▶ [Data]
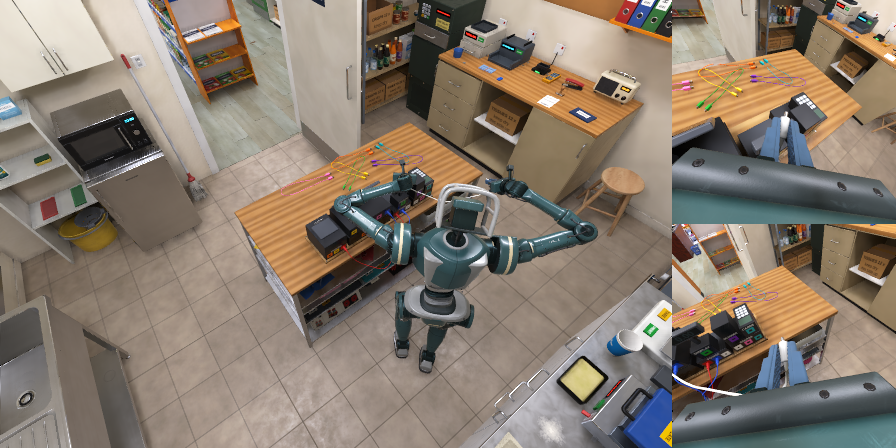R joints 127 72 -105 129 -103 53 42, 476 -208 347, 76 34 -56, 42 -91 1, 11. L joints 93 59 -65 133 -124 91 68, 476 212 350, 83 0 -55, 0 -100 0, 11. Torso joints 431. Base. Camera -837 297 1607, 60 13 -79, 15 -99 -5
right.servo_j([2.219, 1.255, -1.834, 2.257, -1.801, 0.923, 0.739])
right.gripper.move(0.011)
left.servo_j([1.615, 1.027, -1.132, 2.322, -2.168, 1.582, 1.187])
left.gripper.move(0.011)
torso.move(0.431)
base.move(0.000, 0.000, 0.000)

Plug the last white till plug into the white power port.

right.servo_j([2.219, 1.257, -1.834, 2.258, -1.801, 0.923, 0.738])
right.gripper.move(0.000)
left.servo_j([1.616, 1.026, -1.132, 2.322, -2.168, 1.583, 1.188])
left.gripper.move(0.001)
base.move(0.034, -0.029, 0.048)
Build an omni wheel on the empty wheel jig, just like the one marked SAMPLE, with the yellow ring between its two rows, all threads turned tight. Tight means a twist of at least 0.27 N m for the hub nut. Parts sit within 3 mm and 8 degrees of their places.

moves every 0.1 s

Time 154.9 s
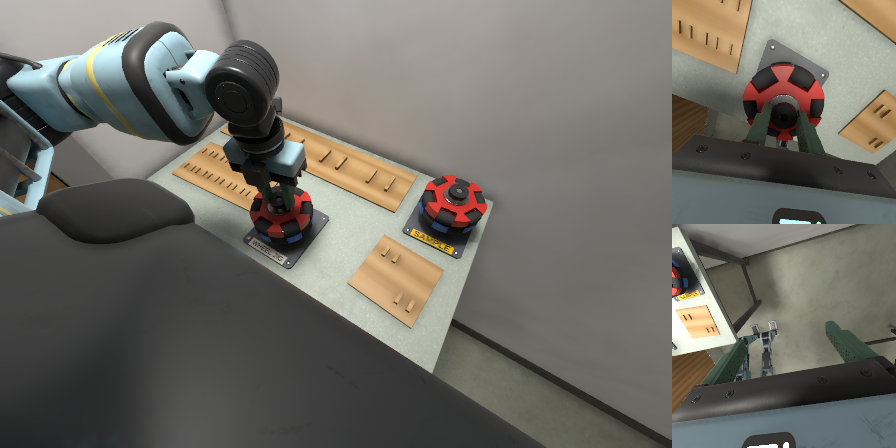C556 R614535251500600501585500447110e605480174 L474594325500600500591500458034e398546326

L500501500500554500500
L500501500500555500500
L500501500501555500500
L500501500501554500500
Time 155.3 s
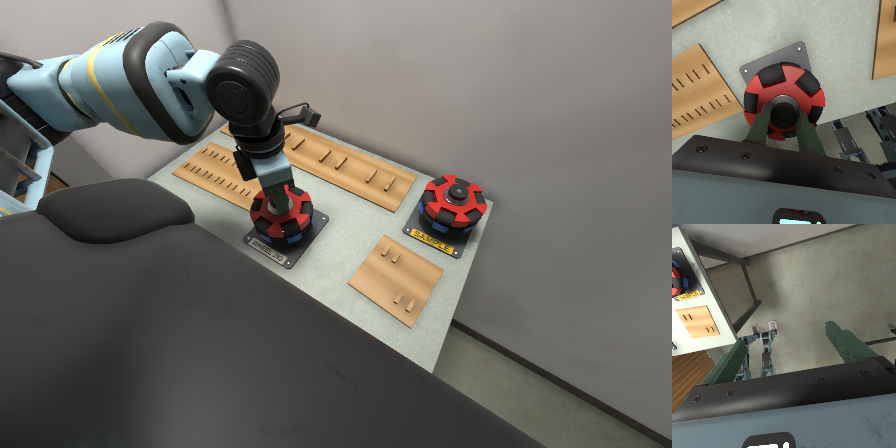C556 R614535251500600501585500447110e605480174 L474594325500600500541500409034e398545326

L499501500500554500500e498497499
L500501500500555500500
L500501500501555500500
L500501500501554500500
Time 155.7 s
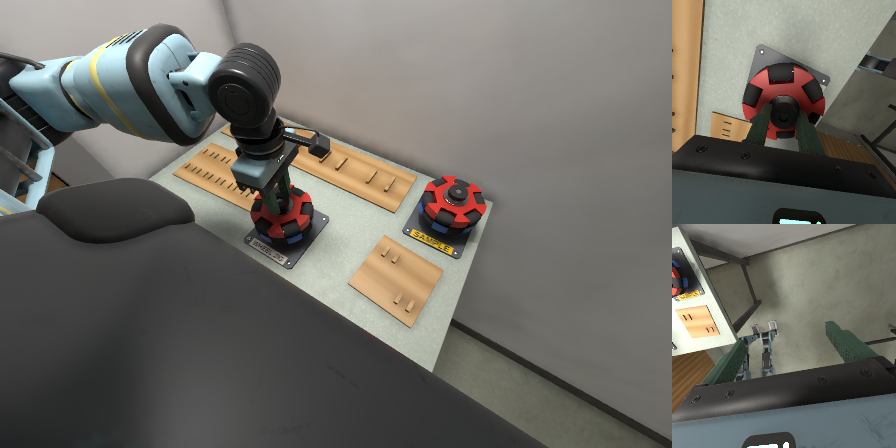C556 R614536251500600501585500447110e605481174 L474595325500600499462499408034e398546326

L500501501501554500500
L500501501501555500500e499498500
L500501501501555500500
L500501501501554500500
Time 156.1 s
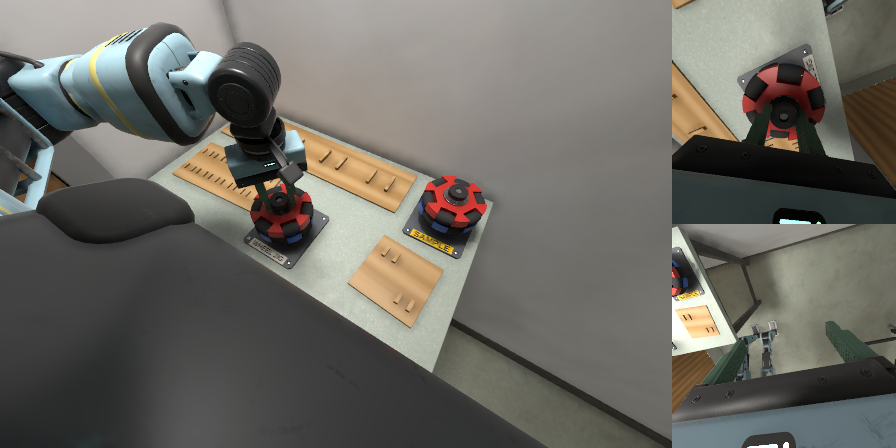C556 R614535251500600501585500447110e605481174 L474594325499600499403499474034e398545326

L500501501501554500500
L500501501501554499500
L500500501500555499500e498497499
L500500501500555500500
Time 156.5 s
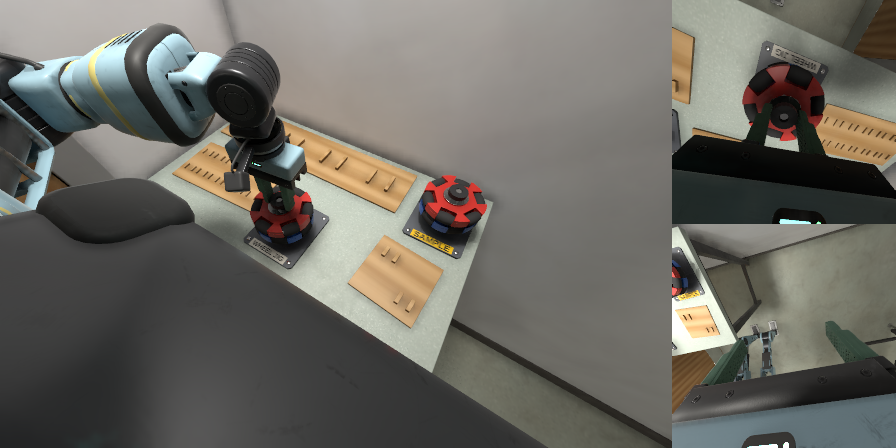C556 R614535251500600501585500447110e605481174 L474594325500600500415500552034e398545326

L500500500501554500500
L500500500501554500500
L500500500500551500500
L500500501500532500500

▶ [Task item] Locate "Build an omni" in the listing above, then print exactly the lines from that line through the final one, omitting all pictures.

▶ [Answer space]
Build an omni wheel on the empty wheel jig, just like the one marked SAMPLE, with the yellow ring between its two rows, all threads turned tight. Tight means a twist of at least 0.27 N m for the hub nut. Parts sit within 3 mm and 8 degrees of their places.

moves every 0.1 s

Time 154.9 s
C556 R614535251500600501585500447110e605480174 L474594325500600500591500458034e398546326

L500501500500554500500
L500501500500555500500
L500501500501555500500
L500501500501554500500
Time 155.3 s
C556 R614535251500600501585500447110e605480174 L474594325500600500541500409034e398545326

L499501500500554500500e498497499
L500501500500555500500
L500501500501555500500
L500501500501554500500
Time 155.7 s
C556 R614536251500600501585500447110e605481174 L474595325500600499462499408034e398546326

L500501501501554500500
L500501501501555500500e499498500
L500501501501555500500
L500501501501554500500
Time 156.1 s
C556 R614535251500600501585500447110e605481174 L474594325499600499403499474034e398545326

L500501501501554500500
L500501501501554499500
L500500501500555499500e498497499
L500500501500555500500
Time 156.5 s
C556 R614535251500600501585500447110e605481174 L474594325500600500415500552034e398545326

L500500500501554500500
L500500500501554500500
L500500500500551500500
L500500501500532500500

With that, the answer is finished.